2017 Edelman Trust Barometer online survey

How did we reach this era in which foul play is the unpleasant but accepted standard? According to Sarah Chayes, an anti-corruption crusader who has waged her fight from the Middle East to the U.S., the culture of corruption is highly contagious and has spread from undemocratic nations to ostensibly enlightened ones. As a reporter for NPR who covered the Kosovo War and the fall of the Taliban in Afghanistan, Chayes was unsatisfied with merely describing other people’s misfortunes. Instead, she started working at an NGO run by the brother of the then-newly elected President Hamid Karzai of Afghanistan, whom Chayes and many others viewed as a bastion of hope for a new era. But Chayes’s hopes were soon dashed: She observed the family as it pocketed workers’ salaries and raised aid money for a so-called affordable housing project that was in fact a gated community engineered for personal profit. “It was incredibly heartbreaking,” she recalls.

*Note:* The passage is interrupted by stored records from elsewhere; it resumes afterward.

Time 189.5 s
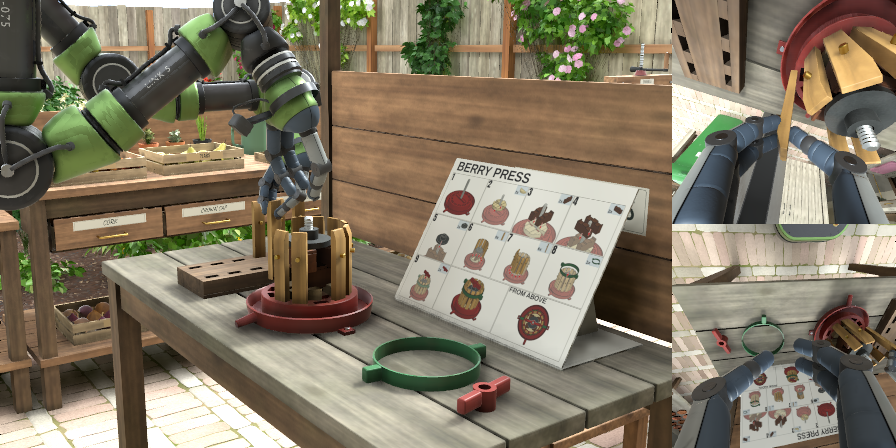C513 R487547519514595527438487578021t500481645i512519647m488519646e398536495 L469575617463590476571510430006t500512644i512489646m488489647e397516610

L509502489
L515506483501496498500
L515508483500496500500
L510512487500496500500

Disillusioned, Chayes returned to the U.S. to work as a special adviser to Admiral Mike Mullen, then the chairman of the Joint Chiefs of Staff, helping to craft policy for Afghanistan, Pakistan, and the Arab Spring. She hoped to make government agencies see that in order to quash the growing extremism in Afghanistan and in the surrounding areas, they first needed to extinguish institutional corruption in those regions. Her message fell on deaf ears at the Pentagon, where her colleagues were more interested in singling out insurgents than addressing the broken state that gave them cause. Again, Chayes resigned and found another way to spread her message by publishing Thieves of State, a book laying out her theory: When societies tolerate foul play in their chambers of power, economies go bust, societies lose morale, and insurgencies balloon.

Understanding the caustic, intractable, and viral potency of corruption, Chayes believes, helps explain our society's volatile condition: torn apart by a global refugee crisis, economic instability, bitter politics, and divisive nationalism. There are myriad forces at play, but women, in their singular position as both victims of and crusaders against corruption, offer a sliver of hope. “It’s the most important challenge in our generation,” Chayes says. “That’s why I’m in it 100 percent.”